Late Afternoon: My Dr. came back around 4 and told me that if things didnt get moving we might be looking at a cesarean. Whereas my first and second labors with the big boys I was all but begging to get out of a delivery, the reality that I might not get to go through one scared me. We got out word to our church to pray.  I also started playing worship music over my belly with my iphone and singing to my sweet baby, trying to lure him out. I made a pandora station with the Robbie Seay Band and it pulled up all kinds of great worship... just what we needed. We chose the name Silas because he was a noted worshiper! When he and Paul were in jail, facing persecution... they worshiped. So we worshiped. Around the same time My Mother in law called to check on us. She is a midwife, or was, and has delivered lots and lots of babies. She suggested an exercise for us to try to help Silas turn the right way so he would come out. It involved my husband pulling my lifeless deadwieght legs up into a bent position (on my back, kness bent... got it?) and then helping me open my knees into a butterfly position with each contraction. We tried.. and laughed.. a lot....it was simply hilarious.  The lovely nurse came in and (after laughing at us.. really it felt much more like laughing AT us than with us) suggested I sit in the "buddah position." She sat up my bed all the way and they helped me arange my legs in a butterly position. Ahh. Much more comfortable. No more flipping me from side to side like she had been doing all day. Why did you not suggest this hours ago??

It seemed to be helping, all of these efforts. But the real reason we got out of a cesarean?? My dad went to get Whataburger for him mom and Lucas. The same exact thing happened while I was in labor with Balin. Dad went to get lunch (Whataburger) , and as soon as he got back and handed Lucas food it was time to push. No joke. Dad came back with the food and it was time. Whataburger... always brings a crowd :-).

Labor was very different this time from my others. With Ayden and Balin there were crowds of people it seemed. This was so much simpler. So much quieter. There was only the five of us. My Dr., nurse cratchit, Lucas and myself and of course, Silas. Exactly what I wanted for my last baby. Me and his daddy together focused only on him.

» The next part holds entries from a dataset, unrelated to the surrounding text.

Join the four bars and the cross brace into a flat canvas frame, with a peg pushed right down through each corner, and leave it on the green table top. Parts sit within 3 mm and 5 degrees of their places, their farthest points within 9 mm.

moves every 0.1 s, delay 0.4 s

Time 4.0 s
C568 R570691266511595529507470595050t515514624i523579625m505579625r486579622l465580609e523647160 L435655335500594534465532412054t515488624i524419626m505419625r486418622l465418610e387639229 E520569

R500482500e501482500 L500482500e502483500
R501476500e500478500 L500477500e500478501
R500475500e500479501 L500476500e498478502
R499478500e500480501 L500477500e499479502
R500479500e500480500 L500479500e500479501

I pushed through three contractions and there he was. At 6:57 p.m. His chord was around his neck once, but loose. He was "grunty" and not taking very deep breaths though so after a few short moments they took him away for some time with an oxygen mask.I was scared so another prayer request went out for my sweet babe. I knew God would protect, here or wherever. I knew His plan is perfect, but I longed to have him in my arms. I actually wanted to nurse him. I wanted him with me. Meanwhile the horrid nurse came back and was transitioning me to the next nurse. She had time to make a few more comments about how they called babies like this "wimpy white boys" (if only she knew this kiddos heritage) and also to tell me, a anxious worried new mama who had chosen with her Doctors advice to induce, that "he was just a few days too soon. He needed more time. Did you notice all the lanugo on him? He just wasn't ready." GO AWAY LADY. She was inapropriate, out of line and this is the end of her existence in our story. I was taken by a new, kind nurse, to my post partum room which was very nice. My parents took off to get the big boys since Silas was in the NICU and they couldnt see him anyway.Two hours later he was back in my arms. Perfect. Squashed and bruised, but perfect. He is here and I am fully aware that although there were many anoying and irritating moments to my delivery, this was a really easy labor and delivery. I am thankful for that.